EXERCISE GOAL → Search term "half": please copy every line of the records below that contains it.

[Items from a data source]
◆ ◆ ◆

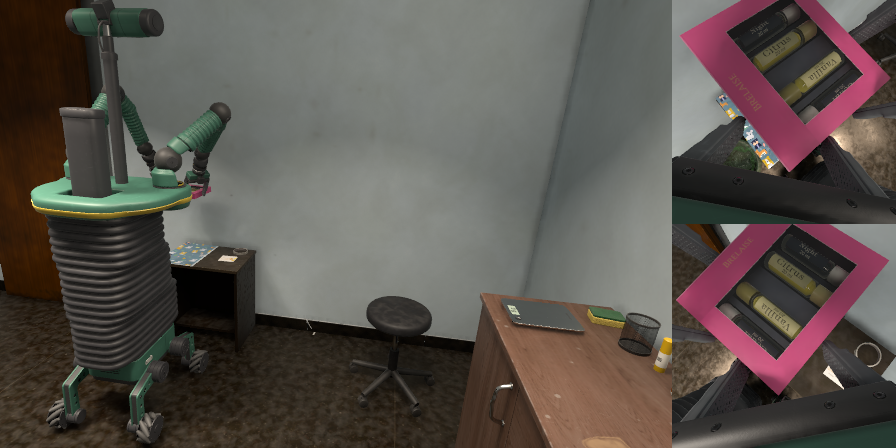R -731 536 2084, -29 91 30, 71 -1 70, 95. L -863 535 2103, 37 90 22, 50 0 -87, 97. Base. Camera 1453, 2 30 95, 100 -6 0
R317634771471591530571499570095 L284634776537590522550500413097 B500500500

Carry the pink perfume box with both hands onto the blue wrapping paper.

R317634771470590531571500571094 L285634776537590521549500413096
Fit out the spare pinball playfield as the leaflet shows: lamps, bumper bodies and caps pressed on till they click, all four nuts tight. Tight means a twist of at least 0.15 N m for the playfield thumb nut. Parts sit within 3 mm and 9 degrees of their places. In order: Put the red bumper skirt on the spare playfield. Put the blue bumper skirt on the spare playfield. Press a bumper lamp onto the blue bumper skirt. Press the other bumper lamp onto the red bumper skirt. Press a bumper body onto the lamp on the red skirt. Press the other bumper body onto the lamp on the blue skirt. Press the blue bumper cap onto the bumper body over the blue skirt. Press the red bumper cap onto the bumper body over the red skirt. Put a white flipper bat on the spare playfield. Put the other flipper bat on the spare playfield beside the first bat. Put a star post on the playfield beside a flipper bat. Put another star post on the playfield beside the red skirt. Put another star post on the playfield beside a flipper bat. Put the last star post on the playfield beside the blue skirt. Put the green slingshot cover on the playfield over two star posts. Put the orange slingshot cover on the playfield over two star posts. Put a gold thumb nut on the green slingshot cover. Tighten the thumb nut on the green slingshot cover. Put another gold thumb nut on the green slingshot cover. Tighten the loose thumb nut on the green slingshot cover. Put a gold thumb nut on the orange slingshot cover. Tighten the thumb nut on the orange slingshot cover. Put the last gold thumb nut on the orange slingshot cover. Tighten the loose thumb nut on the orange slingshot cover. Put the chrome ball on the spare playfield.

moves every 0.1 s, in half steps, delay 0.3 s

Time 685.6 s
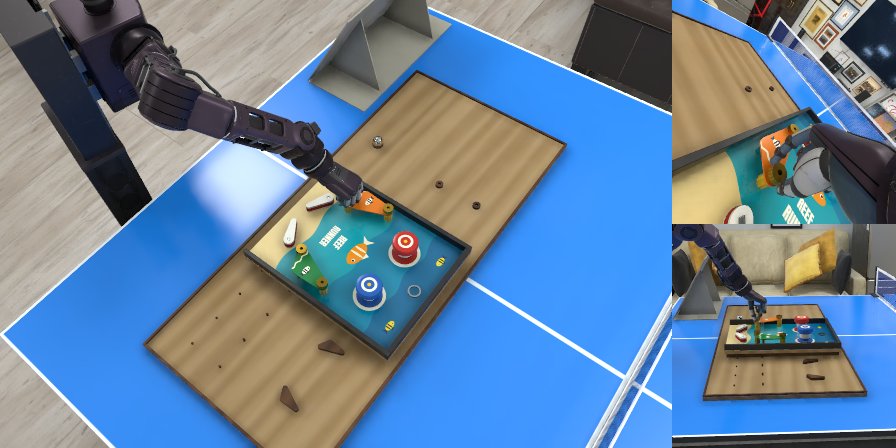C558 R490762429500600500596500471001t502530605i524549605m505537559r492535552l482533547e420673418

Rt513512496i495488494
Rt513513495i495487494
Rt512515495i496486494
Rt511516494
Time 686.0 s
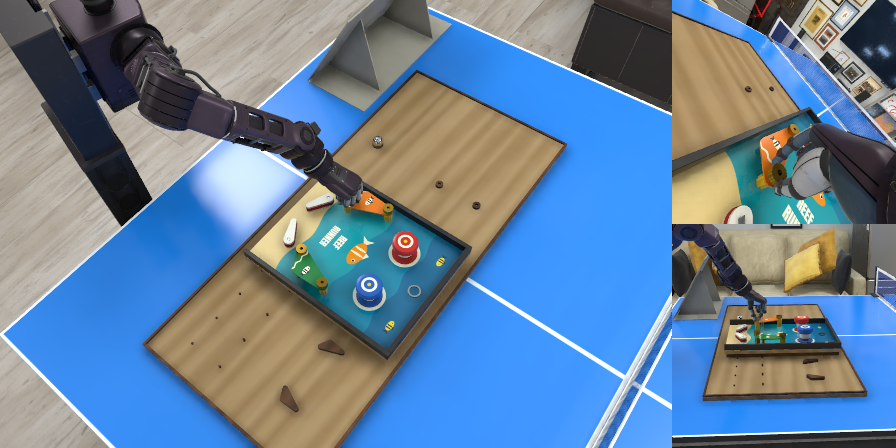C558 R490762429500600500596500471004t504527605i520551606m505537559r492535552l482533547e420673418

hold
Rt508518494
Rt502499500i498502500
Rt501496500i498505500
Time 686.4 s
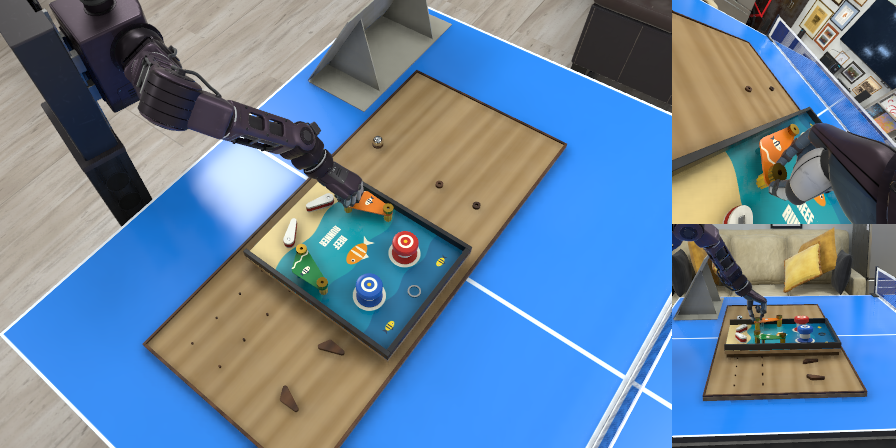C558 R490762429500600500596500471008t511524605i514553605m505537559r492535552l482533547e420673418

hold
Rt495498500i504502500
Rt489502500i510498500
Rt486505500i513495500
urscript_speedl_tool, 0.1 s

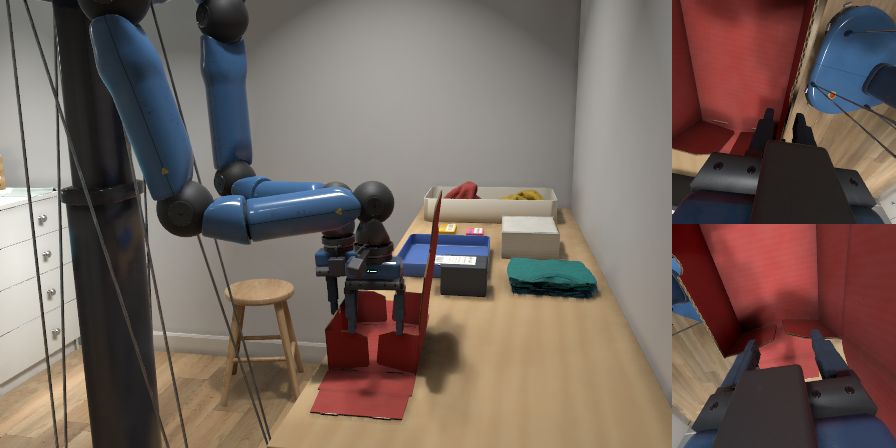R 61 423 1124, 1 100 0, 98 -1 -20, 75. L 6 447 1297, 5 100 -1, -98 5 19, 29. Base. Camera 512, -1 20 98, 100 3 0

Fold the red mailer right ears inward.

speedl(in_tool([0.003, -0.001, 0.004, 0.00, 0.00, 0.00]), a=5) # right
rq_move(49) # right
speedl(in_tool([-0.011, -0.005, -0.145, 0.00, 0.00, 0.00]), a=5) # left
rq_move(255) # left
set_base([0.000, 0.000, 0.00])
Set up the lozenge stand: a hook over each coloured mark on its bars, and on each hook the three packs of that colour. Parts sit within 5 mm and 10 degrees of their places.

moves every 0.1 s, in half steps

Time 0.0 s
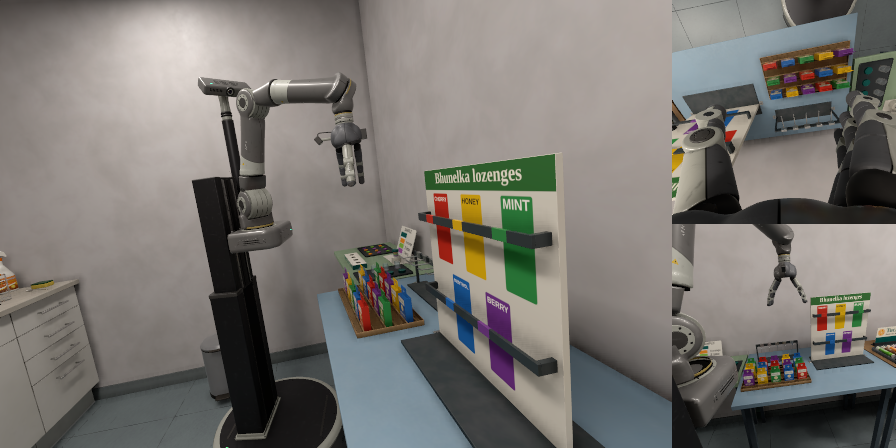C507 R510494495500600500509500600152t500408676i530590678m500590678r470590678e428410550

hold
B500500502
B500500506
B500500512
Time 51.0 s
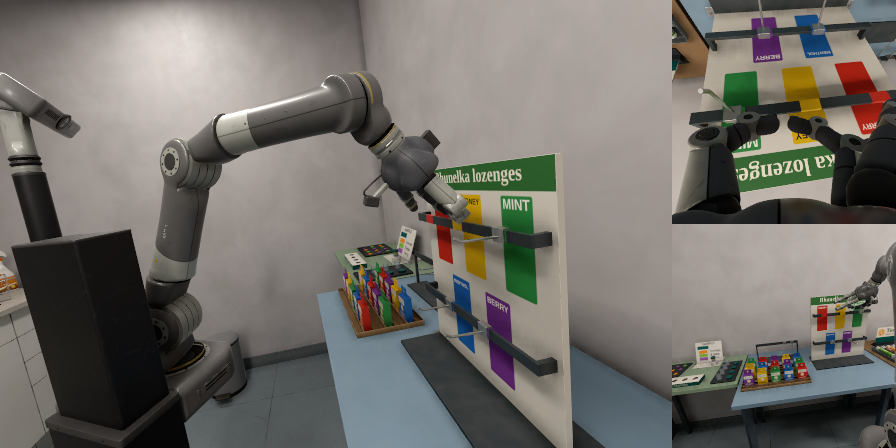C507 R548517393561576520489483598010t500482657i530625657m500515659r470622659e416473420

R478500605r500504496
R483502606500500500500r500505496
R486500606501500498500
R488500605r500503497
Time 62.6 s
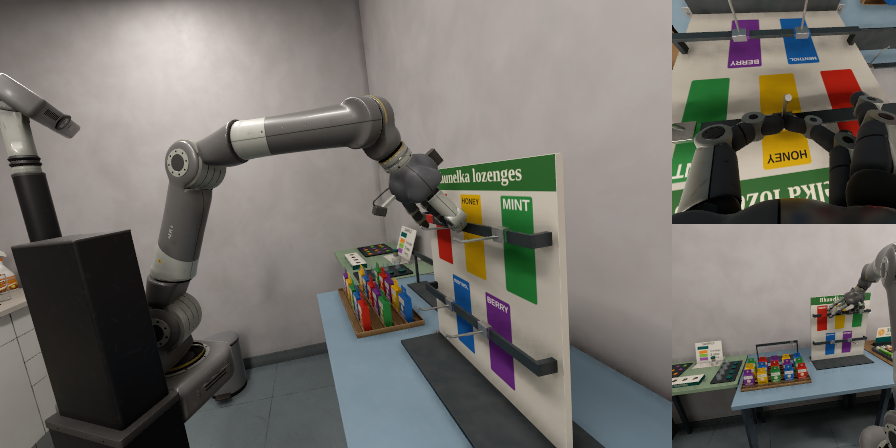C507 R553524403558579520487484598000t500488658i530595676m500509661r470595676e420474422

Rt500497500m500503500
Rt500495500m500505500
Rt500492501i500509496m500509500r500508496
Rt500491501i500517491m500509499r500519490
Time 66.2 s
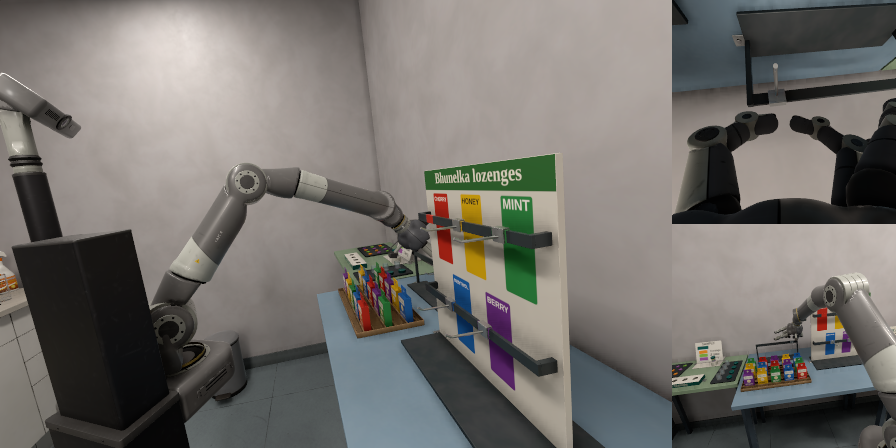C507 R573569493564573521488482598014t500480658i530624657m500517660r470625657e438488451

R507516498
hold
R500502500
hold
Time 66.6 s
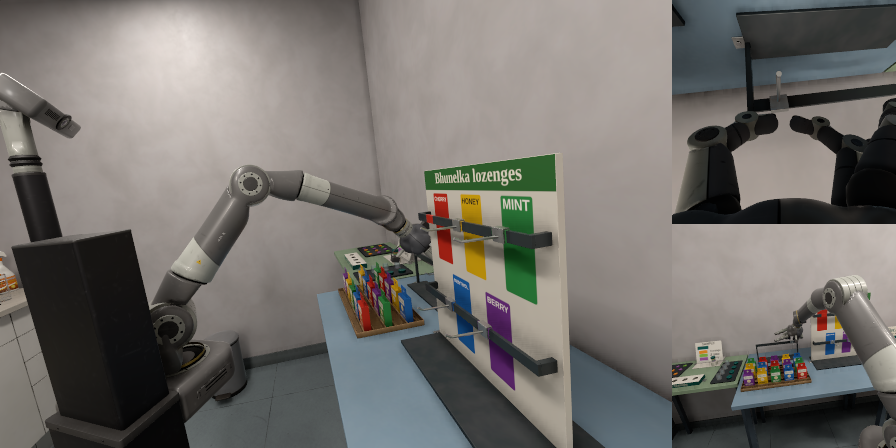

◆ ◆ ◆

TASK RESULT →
moves every 0.1 s, in half steps, delay 0.3 s
moves every 0.1 s, in half steps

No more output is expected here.